As used in this Quarterly Report on Form 10-Q, unless otherwise indicated or the context otherwise requires, references to “we,” “us,” “our,” the “Company” and “Evolv” refer to the consolidated operations of Evolv Technologies Holdings, Inc. and its wholly-owned subsidiaries, which include Evolv Technologies, Inc., Evolv Technologies UK Ltd. and Give Evolv LLC.

Basis of presentation

The condensed consolidated financial statements have been prepared in accordance with accounting principles generally accepted in the United States of America (“GAAP”) and include the accounts of the Company and its wholly-owned subsidiaries. All intercompany accounts and transactions have been eliminated in consolidation. Any reference in these notes to applicable guidance is meant to refer to the authoritative GAAP as found in the Accounting Standards Codification (“ASC”) and Accounting Standards Update (“ASU”) of the Financial Accounting Standards Board (“FASB”).

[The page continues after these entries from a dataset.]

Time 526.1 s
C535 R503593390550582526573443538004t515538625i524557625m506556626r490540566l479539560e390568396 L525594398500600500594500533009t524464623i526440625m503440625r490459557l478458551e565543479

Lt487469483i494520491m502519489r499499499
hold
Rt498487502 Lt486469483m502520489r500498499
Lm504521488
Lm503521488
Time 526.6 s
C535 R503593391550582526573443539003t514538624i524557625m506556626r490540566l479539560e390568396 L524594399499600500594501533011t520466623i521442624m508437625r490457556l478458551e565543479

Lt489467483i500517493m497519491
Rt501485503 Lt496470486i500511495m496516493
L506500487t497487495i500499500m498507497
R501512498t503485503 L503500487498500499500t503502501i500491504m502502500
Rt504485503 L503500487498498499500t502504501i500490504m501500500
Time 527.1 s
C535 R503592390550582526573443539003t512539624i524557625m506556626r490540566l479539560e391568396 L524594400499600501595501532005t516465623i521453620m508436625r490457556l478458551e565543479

Unaudited Interim Financial Information

The accompanying unaudited condensed consolidated financial statements as of June 30, 2023, and for the three and six months ended June 30, 2023 and 2022 have been prepared on the same basis as the audited annual consolidated financial statements as of December 31, 2022 and, in the opinion of management, reflect all adjustments, which include only normal recurring adjustments, necessary for the fair statement of the Company’s financial position as of June 30, 2023 and the results of its operations for the three and six months ended June 30, 2023 and 2022 and cash flows for the six months ended June 30, 2023 and 2022. The results for the three and six months ended June 30, 2023 are not necessarily indicative of results to be expected for the year ending December 31, 2023, any other interim periods, or any future year or period.
Merger
On July 16, 2021, we consummated the business combination (the “Merger”), contemplated by the Agreement and Plan of Merger, dated March 5, 2021, with NHIC Sub Inc. (“Merger Sub”), a wholly-owned subsidiary of NewHold Investment Corp. (“NHIC”), a special purpose acquisition company, which is our legal predecessor, and Evolv Technologies, Inc. dba Evolv Technology, Inc. (“Legacy Evolv”), as amended by that certain First Amendment to Agreement and Plan of Merger dated June 5, 2021 by and among NHIC, Merger Sub and Legacy Evolv (the “Amendment” and as amended, the “Merger Agreement”). Pursuant to the Merger Agreement, Merger Sub was merged with and into Legacy Evolv, with Legacy Evolv surviving the Merger as a wholly-owned subsidiary of NHIC. Upon the closing of the Merger, NHIC changed its name to Evolv Technologies Holdings, Inc. Evolv Technologies Holdings, Inc. became the successor entity to NHIC pursuant to Rule 12g-3(a) promulgated under the Securities Exchange Act of 1934, as amended (the “Exchange Act”).